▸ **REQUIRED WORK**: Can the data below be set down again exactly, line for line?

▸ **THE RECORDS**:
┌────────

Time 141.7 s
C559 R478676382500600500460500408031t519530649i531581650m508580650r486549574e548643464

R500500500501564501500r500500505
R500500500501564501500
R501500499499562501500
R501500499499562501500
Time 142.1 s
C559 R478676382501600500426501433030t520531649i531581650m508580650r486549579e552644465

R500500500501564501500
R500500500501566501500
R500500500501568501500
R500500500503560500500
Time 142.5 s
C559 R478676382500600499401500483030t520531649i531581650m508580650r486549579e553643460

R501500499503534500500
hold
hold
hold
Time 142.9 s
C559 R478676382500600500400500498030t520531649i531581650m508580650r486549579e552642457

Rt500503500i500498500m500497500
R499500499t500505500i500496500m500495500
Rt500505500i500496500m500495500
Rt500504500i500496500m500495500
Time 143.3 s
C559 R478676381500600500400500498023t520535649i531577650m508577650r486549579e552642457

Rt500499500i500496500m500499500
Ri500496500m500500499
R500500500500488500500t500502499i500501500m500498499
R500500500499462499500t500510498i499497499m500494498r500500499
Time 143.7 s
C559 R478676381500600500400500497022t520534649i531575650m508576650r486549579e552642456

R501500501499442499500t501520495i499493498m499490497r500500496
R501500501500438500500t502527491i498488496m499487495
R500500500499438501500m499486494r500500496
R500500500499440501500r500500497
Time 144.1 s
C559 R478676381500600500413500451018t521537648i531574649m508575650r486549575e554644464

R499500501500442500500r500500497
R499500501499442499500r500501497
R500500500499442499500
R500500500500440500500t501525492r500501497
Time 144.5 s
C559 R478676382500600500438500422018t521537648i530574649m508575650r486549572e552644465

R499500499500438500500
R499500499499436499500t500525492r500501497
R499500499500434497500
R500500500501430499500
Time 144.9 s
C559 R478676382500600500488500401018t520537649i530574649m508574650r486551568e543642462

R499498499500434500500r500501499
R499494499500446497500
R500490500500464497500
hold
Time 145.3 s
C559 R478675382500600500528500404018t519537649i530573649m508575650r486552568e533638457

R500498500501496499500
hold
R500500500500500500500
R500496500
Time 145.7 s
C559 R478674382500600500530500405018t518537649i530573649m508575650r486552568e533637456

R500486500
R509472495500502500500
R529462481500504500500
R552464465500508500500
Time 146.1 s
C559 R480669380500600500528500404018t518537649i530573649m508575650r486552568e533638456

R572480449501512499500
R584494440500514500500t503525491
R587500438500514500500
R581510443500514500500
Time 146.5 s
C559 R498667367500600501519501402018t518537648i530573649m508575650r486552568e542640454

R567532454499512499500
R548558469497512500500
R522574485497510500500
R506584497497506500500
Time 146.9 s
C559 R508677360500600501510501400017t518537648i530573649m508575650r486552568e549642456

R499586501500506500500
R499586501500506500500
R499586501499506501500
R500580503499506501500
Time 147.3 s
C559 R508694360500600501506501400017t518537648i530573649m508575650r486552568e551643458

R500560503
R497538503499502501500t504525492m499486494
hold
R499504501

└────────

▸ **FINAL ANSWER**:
Time 141.7 s
C559 R478676382500600500460500408031t519530649i531581650m508580650r486549574e548643464

R500500500501564501500r500500505
R500500500501564501500
R501500499499562501500
R501500499499562501500
Time 142.1 s
C559 R478676382501600500426501433030t520531649i531581650m508580650r486549579e552644465

R500500500501564501500
R500500500501566501500
R500500500501568501500
R500500500503560500500
Time 142.5 s
C559 R478676382500600499401500483030t520531649i531581650m508580650r486549579e553643460

R501500499503534500500
hold
hold
hold
Time 142.9 s
C559 R478676382500600500400500498030t520531649i531581650m508580650r486549579e552642457

Rt500503500i500498500m500497500
R499500499t500505500i500496500m500495500
Rt500505500i500496500m500495500
Rt500504500i500496500m500495500
Time 143.3 s
C559 R478676381500600500400500498023t520535649i531577650m508577650r486549579e552642457

Rt500499500i500496500m500499500
Ri500496500m500500499
R500500500500488500500t500502499i500501500m500498499
R500500500499462499500t500510498i499497499m500494498r500500499
Time 143.7 s
C559 R478676381500600500400500497022t520534649i531575650m508576650r486549579e552642456

R501500501499442499500t501520495i499493498m499490497r500500496
R501500501500438500500t502527491i498488496m499487495
R500500500499438501500m499486494r500500496
R500500500499440501500r500500497
Time 144.1 s
C559 R478676381500600500413500451018t521537648i531574649m508575650r486549575e554644464

R499500501500442500500r500500497
R499500501499442499500r500501497
R500500500499442499500
R500500500500440500500t501525492r500501497
Time 144.5 s
C559 R478676382500600500438500422018t521537648i530574649m508575650r486549572e552644465

R499500499500438500500
R499500499499436499500t500525492r500501497
R499500499500434497500
R500500500501430499500
Time 144.9 s
C559 R478676382500600500488500401018t520537649i530574649m508574650r486551568e543642462

R499498499500434500500r500501499
R499494499500446497500
R500490500500464497500
hold
Time 145.3 s
C559 R478675382500600500528500404018t519537649i530573649m508575650r486552568e533638457

R500498500501496499500
hold
R500500500500500500500
R500496500
Time 145.7 s
C559 R478674382500600500530500405018t518537649i530573649m508575650r486552568e533637456

R500486500
R509472495500502500500
R529462481500504500500
R552464465500508500500
Time 146.1 s
C559 R480669380500600500528500404018t518537649i530573649m508575650r486552568e533638456

R572480449501512499500
R584494440500514500500t503525491
R587500438500514500500
R581510443500514500500
Time 146.5 s
C559 R498667367500600501519501402018t518537648i530573649m508575650r486552568e542640454

R567532454499512499500
R548558469497512500500
R522574485497510500500
R506584497497506500500
Time 146.9 s
C559 R508677360500600501510501400017t518537648i530573649m508575650r486552568e549642456

R499586501500506500500
R499586501500506500500
R499586501499506501500
R500580503499506501500
Time 147.3 s
C559 R508694360500600501506501400017t518537648i530573649m508575650r486552568e551643458

R500560503
R497538503499502501500t504525492m499486494
hold
R499504501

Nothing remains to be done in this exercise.